Wednesday, August 20, 2014

Le Bariton des Montagnes


Sur la route nationale #1,  à la sortie de la ville des Gonaïves, une foule imposante  offre un spectacle culturel sans pareil à la veille de la fête des Pâques. Ayant été longtemps privée du plaisir d'entendre, ne serait-ce que de loin, les échos des réjouissances auxquelles se livre le peuple de mon pays au cours de toute la semaine dite sainte, je ne me sens nullement dérangée par ce qui s'annonce: Un groupe d'hommes et de femmes,  bouillant d'énergie, portant la gamme de toutes les couleurs les plus éclatantes, dansent et chantent accompagné d'une musique forte, dominée par le tambour et des instruments à vent .
Le jeu de couleur m'envahit. Je ferme les yeux et je le revois vivant. Cela m'amuse. Je ferme, rouvre et referme. J'invite les enfants à faire de même mais ce n'est pas ce qui les intéresse. Les instruments fascinent Tina et Taly.  Tu ne nous as jamais dit que les musiciens des" bandes de raras" inventent leur propres instruments, s'exclame Taly;  Wow! Marijo aurait du être avec nous pour voir ca!  Regarde ces " sortes de trompettes"!  Et ce gros instrument qui produit ce son grave on l'appelle comment Manmy? Moi aussi je suis  fascinée de revoir et d'entendre le bambou.  Cet instrument a toujours eu le pouvoir de me donner l'envie de danser. J'aime  le son grave et le rythme inhérent à ce son; J'adore  la façon inexplicable qu'ont les instrumentistes de scander ces notes qui pour moi viennent d'abord du fond de leur gorge.  Sans attendre ma réponse, Taly change d'intérêt : regarde cette file de femmes qui   soulèvent leur jupe pour montrer leur culotte de satin! Ce qu'elles font c'est ce que tu appelles "roulade" Manmy?

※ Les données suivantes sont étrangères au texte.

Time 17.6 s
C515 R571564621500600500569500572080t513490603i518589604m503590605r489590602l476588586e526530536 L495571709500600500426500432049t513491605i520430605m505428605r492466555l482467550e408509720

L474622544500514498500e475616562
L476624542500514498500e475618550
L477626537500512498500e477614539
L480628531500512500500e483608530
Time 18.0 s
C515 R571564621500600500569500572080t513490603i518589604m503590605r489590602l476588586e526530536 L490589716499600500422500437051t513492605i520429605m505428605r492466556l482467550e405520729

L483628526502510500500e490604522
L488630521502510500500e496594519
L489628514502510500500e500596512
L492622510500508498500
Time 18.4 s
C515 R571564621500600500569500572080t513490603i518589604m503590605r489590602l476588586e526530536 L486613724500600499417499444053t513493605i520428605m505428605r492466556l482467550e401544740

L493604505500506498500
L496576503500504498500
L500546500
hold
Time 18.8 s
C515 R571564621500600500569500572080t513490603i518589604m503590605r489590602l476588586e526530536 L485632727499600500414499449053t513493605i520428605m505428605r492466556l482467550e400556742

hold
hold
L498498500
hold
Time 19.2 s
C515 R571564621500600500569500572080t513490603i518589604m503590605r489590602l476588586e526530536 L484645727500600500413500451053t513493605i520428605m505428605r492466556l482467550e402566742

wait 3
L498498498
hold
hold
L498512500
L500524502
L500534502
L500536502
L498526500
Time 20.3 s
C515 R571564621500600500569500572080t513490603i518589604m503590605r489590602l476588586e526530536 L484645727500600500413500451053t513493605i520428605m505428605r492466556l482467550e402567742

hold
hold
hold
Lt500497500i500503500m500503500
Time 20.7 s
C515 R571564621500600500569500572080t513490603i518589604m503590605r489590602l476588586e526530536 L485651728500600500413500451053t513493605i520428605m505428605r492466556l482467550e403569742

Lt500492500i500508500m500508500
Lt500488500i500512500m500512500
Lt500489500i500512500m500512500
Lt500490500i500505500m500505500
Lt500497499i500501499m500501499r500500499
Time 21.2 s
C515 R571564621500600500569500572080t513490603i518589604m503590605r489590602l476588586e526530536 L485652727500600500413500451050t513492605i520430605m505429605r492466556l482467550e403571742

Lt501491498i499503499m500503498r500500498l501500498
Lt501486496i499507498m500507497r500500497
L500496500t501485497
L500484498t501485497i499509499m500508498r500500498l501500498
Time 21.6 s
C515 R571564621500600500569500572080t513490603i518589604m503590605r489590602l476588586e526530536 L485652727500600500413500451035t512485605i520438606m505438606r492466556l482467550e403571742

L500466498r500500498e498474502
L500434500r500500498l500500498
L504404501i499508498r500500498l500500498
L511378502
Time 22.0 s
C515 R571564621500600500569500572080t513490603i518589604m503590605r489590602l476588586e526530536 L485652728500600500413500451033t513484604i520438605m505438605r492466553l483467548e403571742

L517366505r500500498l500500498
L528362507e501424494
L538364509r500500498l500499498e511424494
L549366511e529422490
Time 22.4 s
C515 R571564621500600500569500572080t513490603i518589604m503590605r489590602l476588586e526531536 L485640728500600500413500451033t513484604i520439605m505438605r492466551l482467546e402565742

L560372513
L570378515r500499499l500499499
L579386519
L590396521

Non Tina, cela s'appelle "grouyad". Regarde bien comment elles s'y prennent. C'est comme quand tu fais le houlahoup, dit Mélodie. Non chérie c'est plus profond et plus sérieux dis-je .  La musique prend un autre niveau avec un nouveau roulement  de tambour impressionnant  suivi d'une voix forte chantant : BANDA E..E... BANDA ALE LAKAYE .  Toute la bande poursuit en choeur: VOYE RELE BANDA..POU MWEN..BANDA ALE LAKAYE. Mon fils jusque là silencieux demande qu'on arrête la voiture. Son père refuse mais comme pour répondre au désir de l'enfant la bande  nous encercle  obligeant le chauffeur à s'arrêter. Un groupe de dames portant  de beaux et larges chapeaux pareils à ceux que l'on voit dans les grands magasins de Brooklyn ainsi que  des culottes rouges  de la même marque entreprend d'exécuter un show de déhanchements dédié au chauffeur .   Mon invitation à analyser les profits que doivent avoir faits celui ou celle qui a obtenu le contrat de confection de toutes ces culottes et de ces chapeaux ne semble intéresser personne.  De toute façon, ma voix n'a aucune chance de surpasser la musique. Dans la voiture on est silencieux, admiratif!
Le drapeau flotte. L'odeur du clairin monte et fait la compétition à celle forte et âpre de la sueur collective de cette bande en transe.  De ce mélange de couleurs, de grondement de tambour et de roulement de hanches de femmes fessues se détache la voix du bariton des montagnes qui, les yeux fermés, les bras ouverts, continue de  réclamer à tue tête qu'on lui ramène Banda de l'Arcahaie.  Et mon fils de me dire en me tirant tendrement à l'arrière par les cheveux : Manmy, tu ne nous avais pas dit que c'était aussi beau en Haïti!

ljc, Petionville, Haiti.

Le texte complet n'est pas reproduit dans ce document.